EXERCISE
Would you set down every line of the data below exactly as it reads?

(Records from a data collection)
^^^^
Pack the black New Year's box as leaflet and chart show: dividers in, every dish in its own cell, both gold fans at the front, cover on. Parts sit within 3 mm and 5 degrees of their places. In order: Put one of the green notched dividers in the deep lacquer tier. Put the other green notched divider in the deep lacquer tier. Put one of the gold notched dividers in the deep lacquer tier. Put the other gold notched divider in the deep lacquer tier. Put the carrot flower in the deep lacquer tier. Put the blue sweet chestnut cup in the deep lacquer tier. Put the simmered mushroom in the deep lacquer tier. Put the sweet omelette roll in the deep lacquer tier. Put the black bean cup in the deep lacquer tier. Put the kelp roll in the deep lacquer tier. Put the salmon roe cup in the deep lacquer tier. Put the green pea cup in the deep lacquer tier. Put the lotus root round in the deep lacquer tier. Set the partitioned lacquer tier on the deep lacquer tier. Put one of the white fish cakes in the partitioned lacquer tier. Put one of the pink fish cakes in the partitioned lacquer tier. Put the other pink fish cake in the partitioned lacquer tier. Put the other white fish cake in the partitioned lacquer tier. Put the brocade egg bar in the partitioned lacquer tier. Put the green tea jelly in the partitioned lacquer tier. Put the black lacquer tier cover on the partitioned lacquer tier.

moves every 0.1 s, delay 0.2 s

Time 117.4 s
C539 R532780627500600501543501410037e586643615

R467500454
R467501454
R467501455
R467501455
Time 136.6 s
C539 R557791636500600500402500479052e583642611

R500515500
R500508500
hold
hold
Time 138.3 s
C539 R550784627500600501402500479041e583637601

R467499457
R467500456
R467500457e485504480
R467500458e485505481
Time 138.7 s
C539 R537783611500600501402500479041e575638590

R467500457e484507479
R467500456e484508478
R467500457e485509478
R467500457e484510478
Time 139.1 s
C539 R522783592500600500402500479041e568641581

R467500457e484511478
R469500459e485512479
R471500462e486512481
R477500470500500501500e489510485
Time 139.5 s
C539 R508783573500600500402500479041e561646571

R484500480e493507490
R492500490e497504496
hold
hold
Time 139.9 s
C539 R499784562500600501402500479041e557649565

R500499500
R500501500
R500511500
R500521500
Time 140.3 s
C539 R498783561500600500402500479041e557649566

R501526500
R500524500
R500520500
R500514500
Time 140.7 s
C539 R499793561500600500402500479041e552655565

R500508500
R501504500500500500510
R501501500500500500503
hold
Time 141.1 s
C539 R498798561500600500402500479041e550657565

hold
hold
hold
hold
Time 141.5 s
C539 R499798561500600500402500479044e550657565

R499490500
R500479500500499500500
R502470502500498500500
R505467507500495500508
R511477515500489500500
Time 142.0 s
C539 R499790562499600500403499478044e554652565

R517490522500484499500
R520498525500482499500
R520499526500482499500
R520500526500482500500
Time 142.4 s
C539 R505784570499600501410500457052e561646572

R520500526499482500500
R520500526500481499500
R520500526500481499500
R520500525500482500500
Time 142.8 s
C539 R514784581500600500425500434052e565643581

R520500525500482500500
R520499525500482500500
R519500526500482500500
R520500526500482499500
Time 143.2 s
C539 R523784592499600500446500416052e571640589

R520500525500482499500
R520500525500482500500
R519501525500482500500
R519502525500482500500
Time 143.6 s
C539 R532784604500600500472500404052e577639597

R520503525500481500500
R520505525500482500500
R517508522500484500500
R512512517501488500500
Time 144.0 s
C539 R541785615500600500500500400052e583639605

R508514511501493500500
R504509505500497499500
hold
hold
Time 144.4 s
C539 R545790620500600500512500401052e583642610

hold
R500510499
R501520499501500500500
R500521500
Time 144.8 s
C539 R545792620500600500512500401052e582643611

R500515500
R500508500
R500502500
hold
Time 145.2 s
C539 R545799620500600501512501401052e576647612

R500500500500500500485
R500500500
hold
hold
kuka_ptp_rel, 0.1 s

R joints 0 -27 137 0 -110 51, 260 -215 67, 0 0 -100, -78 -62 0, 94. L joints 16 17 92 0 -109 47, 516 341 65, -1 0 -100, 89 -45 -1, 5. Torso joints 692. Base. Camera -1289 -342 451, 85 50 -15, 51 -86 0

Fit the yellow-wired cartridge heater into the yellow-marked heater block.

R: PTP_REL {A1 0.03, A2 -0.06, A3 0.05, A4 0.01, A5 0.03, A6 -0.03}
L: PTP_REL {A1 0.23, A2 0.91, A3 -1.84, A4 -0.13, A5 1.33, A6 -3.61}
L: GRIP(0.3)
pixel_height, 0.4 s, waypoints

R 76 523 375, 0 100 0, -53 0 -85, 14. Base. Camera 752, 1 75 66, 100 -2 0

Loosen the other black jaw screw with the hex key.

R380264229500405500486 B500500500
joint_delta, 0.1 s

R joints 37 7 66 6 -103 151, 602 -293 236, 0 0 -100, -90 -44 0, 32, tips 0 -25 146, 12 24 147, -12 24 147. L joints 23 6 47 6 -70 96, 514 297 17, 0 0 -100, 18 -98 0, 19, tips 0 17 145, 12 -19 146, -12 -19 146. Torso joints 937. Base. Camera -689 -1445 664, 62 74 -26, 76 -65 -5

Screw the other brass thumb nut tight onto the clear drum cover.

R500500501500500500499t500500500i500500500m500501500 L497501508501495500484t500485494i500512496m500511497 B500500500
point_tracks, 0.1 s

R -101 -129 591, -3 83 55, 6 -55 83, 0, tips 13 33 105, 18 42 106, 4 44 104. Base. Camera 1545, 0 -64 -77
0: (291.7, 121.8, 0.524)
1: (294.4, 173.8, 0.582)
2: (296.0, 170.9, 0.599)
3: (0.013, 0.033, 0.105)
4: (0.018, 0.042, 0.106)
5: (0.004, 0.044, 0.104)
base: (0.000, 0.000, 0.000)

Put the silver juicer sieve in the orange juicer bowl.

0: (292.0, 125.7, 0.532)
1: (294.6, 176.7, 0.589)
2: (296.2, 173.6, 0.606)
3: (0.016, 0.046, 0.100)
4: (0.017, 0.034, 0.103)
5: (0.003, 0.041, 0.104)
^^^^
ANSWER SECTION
Pack the black New Year's box as leaflet and chart show: dividers in, every dish in its own cell, both gold fans at the front, cover on. Parts sit within 3 mm and 5 degrees of their places. In order: Put one of the green notched dividers in the deep lacquer tier. Put the other green notched divider in the deep lacquer tier. Put one of the gold notched dividers in the deep lacquer tier. Put the other gold notched divider in the deep lacquer tier. Put the carrot flower in the deep lacquer tier. Put the blue sweet chestnut cup in the deep lacquer tier. Put the simmered mushroom in the deep lacquer tier. Put the sweet omelette roll in the deep lacquer tier. Put the black bean cup in the deep lacquer tier. Put the kelp roll in the deep lacquer tier. Put the salmon roe cup in the deep lacquer tier. Put the green pea cup in the deep lacquer tier. Put the lotus root round in the deep lacquer tier. Set the partitioned lacquer tier on the deep lacquer tier. Put one of the white fish cakes in the partitioned lacquer tier. Put one of the pink fish cakes in the partitioned lacquer tier. Put the other pink fish cake in the partitioned lacquer tier. Put the other white fish cake in the partitioned lacquer tier. Put the brocade egg bar in the partitioned lacquer tier. Put the green tea jelly in the partitioned lacquer tier. Put the black lacquer tier cover on the partitioned lacquer tier.

moves every 0.1 s, delay 0.2 s

Time 117.4 s
C539 R532780627500600501543501410037e586643615

R467500454
R467501454
R467501455
R467501455
Time 136.6 s
C539 R557791636500600500402500479052e583642611

R500515500
R500508500
hold
hold
Time 138.3 s
C539 R550784627500600501402500479041e583637601

R467499457
R467500456
R467500457e485504480
R467500458e485505481
Time 138.7 s
C539 R537783611500600501402500479041e575638590

R467500457e484507479
R467500456e484508478
R467500457e485509478
R467500457e484510478
Time 139.1 s
C539 R522783592500600500402500479041e568641581

R467500457e484511478
R469500459e485512479
R471500462e486512481
R477500470500500501500e489510485
Time 139.5 s
C539 R508783573500600500402500479041e561646571

R484500480e493507490
R492500490e497504496
hold
hold
Time 139.9 s
C539 R499784562500600501402500479041e557649565

R500499500
R500501500
R500511500
R500521500
Time 140.3 s
C539 R498783561500600500402500479041e557649566

R501526500
R500524500
R500520500
R500514500
Time 140.7 s
C539 R499793561500600500402500479041e552655565

R500508500
R501504500500500500510
R501501500500500500503
hold
Time 141.1 s
C539 R498798561500600500402500479041e550657565

hold
hold
hold
hold
Time 141.5 s
C539 R499798561500600500402500479044e550657565

R499490500
R500479500500499500500
R502470502500498500500
R505467507500495500508
R511477515500489500500
Time 142.0 s
C539 R499790562499600500403499478044e554652565

R517490522500484499500
R520498525500482499500
R520499526500482499500
R520500526500482500500
Time 142.4 s
C539 R505784570499600501410500457052e561646572

R520500526499482500500
R520500526500481499500
R520500526500481499500
R520500525500482500500
Time 142.8 s
C539 R514784581500600500425500434052e565643581

R520500525500482500500
R520499525500482500500
R519500526500482500500
R520500526500482499500
Time 143.2 s
C539 R523784592499600500446500416052e571640589

R520500525500482499500
R520500525500482500500
R519501525500482500500
R519502525500482500500
Time 143.6 s
C539 R532784604500600500472500404052e577639597

R520503525500481500500
R520505525500482500500
R517508522500484500500
R512512517501488500500
Time 144.0 s
C539 R541785615500600500500500400052e583639605

R508514511501493500500
R504509505500497499500
hold
hold
Time 144.4 s
C539 R545790620500600500512500401052e583642610

hold
R500510499
R501520499501500500500
R500521500
Time 144.8 s
C539 R545792620500600500512500401052e582643611

R500515500
R500508500
R500502500
hold
Time 145.2 s
C539 R545799620500600501512501401052e576647612

R500500500500500500485
R500500500
hold
hold
kuka_ptp_rel, 0.1 s

R joints 0 -27 137 0 -110 51, 260 -215 67, 0 0 -100, -78 -62 0, 94. L joints 16 17 92 0 -109 47, 516 341 65, -1 0 -100, 89 -45 -1, 5. Torso joints 692. Base. Camera -1289 -342 451, 85 50 -15, 51 -86 0

Fit the yellow-wired cartridge heater into the yellow-marked heater block.

R: PTP_REL {A1 0.03, A2 -0.06, A3 0.05, A4 0.01, A5 0.03, A6 -0.03}
L: PTP_REL {A1 0.23, A2 0.91, A3 -1.84, A4 -0.13, A5 1.33, A6 -3.61}
L: GRIP(0.3)
pixel_height, 0.4 s, waypoints

R 76 523 375, 0 100 0, -53 0 -85, 14. Base. Camera 752, 1 75 66, 100 -2 0

Loosen the other black jaw screw with the hex key.

R380264229500405500486 B500500500
joint_delta, 0.1 s

R joints 37 7 66 6 -103 151, 602 -293 236, 0 0 -100, -90 -44 0, 32, tips 0 -25 146, 12 24 147, -12 24 147. L joints 23 6 47 6 -70 96, 514 297 17, 0 0 -100, 18 -98 0, 19, tips 0 17 145, 12 -19 146, -12 -19 146. Torso joints 937. Base. Camera -689 -1445 664, 62 74 -26, 76 -65 -5

Screw the other brass thumb nut tight onto the clear drum cover.

R500500501500500500499t500500500i500500500m500501500 L497501508501495500484t500485494i500512496m500511497 B500500500
point_tracks, 0.1 s

R -101 -129 591, -3 83 55, 6 -55 83, 0, tips 13 33 105, 18 42 106, 4 44 104. Base. Camera 1545, 0 -64 -77
0: (291.7, 121.8, 0.524)
1: (294.4, 173.8, 0.582)
2: (296.0, 170.9, 0.599)
3: (0.013, 0.033, 0.105)
4: (0.018, 0.042, 0.106)
5: (0.004, 0.044, 0.104)
base: (0.000, 0.000, 0.000)

Put the silver juicer sieve in the orange juicer bowl.

0: (292.0, 125.7, 0.532)
1: (294.6, 176.7, 0.589)
2: (296.2, 173.6, 0.606)
3: (0.016, 0.046, 0.100)
4: (0.017, 0.034, 0.103)
5: (0.003, 0.041, 0.104)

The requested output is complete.